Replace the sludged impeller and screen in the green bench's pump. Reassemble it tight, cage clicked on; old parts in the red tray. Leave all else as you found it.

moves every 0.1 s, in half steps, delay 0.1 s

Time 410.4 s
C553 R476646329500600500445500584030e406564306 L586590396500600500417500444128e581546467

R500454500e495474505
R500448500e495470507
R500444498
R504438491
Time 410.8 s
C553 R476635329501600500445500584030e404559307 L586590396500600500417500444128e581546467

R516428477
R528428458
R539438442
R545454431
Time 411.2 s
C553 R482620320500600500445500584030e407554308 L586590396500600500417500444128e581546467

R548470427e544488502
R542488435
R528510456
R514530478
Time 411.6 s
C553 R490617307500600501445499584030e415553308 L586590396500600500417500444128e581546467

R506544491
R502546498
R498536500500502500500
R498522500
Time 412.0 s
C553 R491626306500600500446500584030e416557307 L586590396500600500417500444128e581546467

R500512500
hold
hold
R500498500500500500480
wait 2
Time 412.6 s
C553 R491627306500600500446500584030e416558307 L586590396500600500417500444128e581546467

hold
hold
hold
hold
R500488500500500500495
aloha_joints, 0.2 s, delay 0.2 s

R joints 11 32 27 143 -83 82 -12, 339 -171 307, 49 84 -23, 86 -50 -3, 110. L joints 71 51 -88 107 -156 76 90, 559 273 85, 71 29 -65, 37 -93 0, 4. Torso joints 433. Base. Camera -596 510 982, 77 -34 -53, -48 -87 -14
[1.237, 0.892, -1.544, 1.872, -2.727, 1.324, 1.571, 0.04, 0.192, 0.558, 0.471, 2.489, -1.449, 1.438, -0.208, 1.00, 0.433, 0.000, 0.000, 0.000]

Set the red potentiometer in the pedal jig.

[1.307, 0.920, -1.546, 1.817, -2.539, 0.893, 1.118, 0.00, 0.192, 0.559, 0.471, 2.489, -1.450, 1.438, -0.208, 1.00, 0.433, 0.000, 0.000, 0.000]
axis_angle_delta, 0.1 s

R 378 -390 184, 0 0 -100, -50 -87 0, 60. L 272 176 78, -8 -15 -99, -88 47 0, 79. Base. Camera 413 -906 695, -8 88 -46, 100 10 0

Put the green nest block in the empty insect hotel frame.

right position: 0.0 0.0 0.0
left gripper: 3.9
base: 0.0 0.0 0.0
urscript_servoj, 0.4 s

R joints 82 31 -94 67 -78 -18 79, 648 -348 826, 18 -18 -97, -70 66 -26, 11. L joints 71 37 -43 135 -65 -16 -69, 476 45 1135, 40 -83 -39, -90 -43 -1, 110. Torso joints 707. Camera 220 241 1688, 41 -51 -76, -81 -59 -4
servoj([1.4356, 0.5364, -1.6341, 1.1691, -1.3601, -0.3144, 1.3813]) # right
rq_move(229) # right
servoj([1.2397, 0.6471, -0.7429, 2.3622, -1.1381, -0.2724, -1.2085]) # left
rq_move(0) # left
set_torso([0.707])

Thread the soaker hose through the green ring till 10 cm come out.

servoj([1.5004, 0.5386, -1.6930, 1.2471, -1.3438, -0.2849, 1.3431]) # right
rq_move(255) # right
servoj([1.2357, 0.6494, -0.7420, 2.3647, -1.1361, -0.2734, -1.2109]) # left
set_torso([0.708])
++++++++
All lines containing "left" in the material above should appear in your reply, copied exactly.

left gripper: 3.9
servoj([1.2397, 0.6471, -0.7429, 2.3622, -1.1381, -0.2724, -1.2085]) # left
rq_move(0) # left
servoj([1.2357, 0.6494, -0.7420, 2.3647, -1.1361, -0.2734, -1.2109]) # left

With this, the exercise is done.